Thursday 5th April; Dunhampstead to Hanbury junction via Astwood locks
What a glorious sunny day! We were lingering over a cuppa in the sunshine and watching the hire boats making for Worcester; six in about ten minutes. They would have been queueing for the locks all the way down to Worcester. Never mind, we were going the other way! We set off soon after 10, meeting nobody – they had already gone by. Meg found plenty to keep an eye on this morning.
Every time we pass the New and Used Boat Co at Hanbury junction we marvel at the presence of widebeams on a narrow canal. Does someone live in them or are they actually for sale?
As we passed the visitor moorings at the junction we saw a boat which passed us twice yesterday and then again this morning. We wondered if they were hanging about waiting for water levels to go down so they could get to Droitwich. We weren’t sure if we liked the name though – Adventure before Dementia. Witty, but rather implies we are all headed that way …..

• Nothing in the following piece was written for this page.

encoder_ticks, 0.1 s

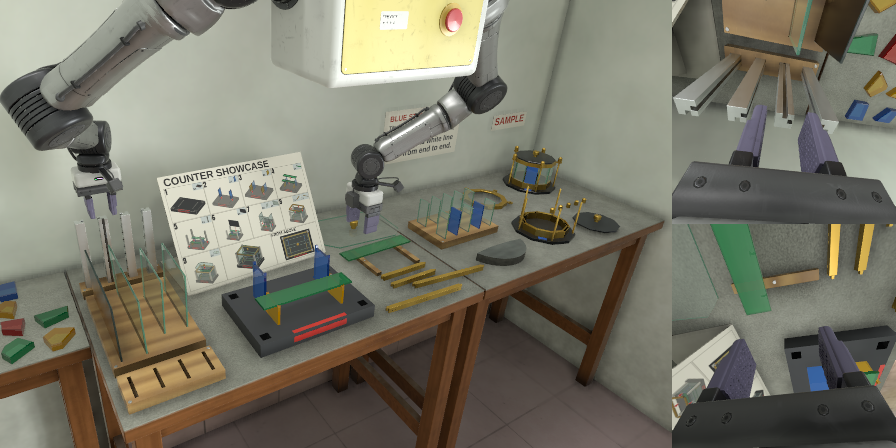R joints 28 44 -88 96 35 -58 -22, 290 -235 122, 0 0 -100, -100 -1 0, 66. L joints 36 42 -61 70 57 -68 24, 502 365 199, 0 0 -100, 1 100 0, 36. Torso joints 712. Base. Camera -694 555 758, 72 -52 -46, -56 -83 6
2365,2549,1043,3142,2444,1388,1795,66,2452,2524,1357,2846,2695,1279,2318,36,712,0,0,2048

It was at last feeling like spring. The chiffchaffs have returned and are staking out their patches with their characteristic calls. And I got some decent pictures of lambs. We saw our first ones yesterday but it was raining, and they were inconsiderately all behind the hedge. These were watching us approach till one decided we were a bit scary
and trotted off to hide behind Mum.
There is a long straight before Astwood bottom lock and in the distance we could see a boat coming out. As we got closer we could see it was CRT – they moored and walked back up to the lock. Oh good, we thought, they’ll work us through. Not a chance – off they walked, though they did leave the gates open. They had moored their push tug and pan (or is it a flat? I get confused with the terminology) on the lock moorings, and left a full length one on the top moorings. Why do they do this? Can’t they afford piling hooks and moor in the proper place like normal boaters? You can hardly blame hire boats if they do the same when they see this as an example.

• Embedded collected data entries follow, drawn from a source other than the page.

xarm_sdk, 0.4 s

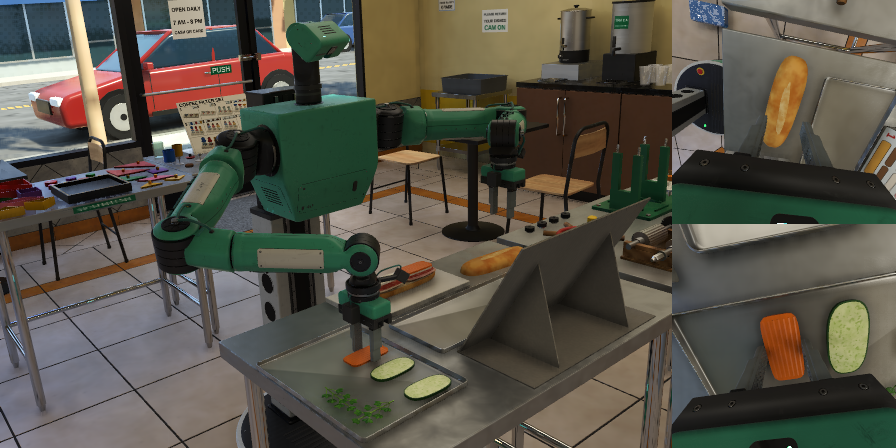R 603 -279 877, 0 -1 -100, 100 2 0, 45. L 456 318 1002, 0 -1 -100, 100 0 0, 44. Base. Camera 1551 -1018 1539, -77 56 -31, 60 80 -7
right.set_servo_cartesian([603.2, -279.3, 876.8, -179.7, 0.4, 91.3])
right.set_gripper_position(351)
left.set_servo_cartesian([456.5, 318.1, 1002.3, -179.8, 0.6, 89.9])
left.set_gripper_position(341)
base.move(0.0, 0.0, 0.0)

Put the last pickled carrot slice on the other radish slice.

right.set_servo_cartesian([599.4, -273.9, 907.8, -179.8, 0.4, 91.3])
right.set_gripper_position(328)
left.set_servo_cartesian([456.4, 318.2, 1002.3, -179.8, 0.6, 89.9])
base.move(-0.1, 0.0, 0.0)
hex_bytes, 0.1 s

We rose up the second lock and I could see a boat just about to come down the third. Their hopes of getting a lock all ready for them were quickly dashed - Dave was only winding and we were going back down again! It doesn’t look to be a difficult turn, but the local hire boaters are warned that a 57’ boat can’t turn there. We have winded there before but it’s not easy, and this time the water from the lock above arrived just in time to catch the stern and push it back the way he had come.
He made it though and while I waited I admired the lovely cockerel and his hens from the lock cottage.
The owners have installed a couple of guards for the veg patch. I love this one with his glasses and knitted waistcoat.
We moored a couple of hundred yards below the lock for an early lunch. This is one of our favourite things about boating – sitting at our table (we have a Pullman dinette) in the sunshine, with a nice cup of tea and a lovely view.
After lunch we got our walking boots on, picked up the footpath at the bottom lock and went off round the National Trust parkland of Hanbury Hall, hoping to get back to the canal further along the flight. It’s popular with families and walkers and there are so many paths we got ourselves on the wrong one and found ourselves off the map. That’s the trouble with Nicholson’s, if you go too far from the canal you get lost. In such lovely weather it didn’t matter too much. We found our way back and Meg had a great time. The parkland is well cared for, with young trees protected from sheep and deer, and dead trees are left for the benefit of wildlife rather than being cleared away making for a striking sight.
This gate is on the path to the church so it’s a bit fancier than the others.
Every now and then we came across a patch of white violets on the roadside or by the towpath.
On a more prosaic note, Dave decided it was time the brasses had a bit of attention.
Before …. and after.
We moved down closer to the junction so we could go to the pub for a meal. The CRT workboats had been moved from the lock down to the visitor moorings – work is planned on a bit of collapsed towpath according to the notices. We were rather glad we’d moored a few hundred yards out as the moorings both sides of the bridge and above the Hanbury locks were full.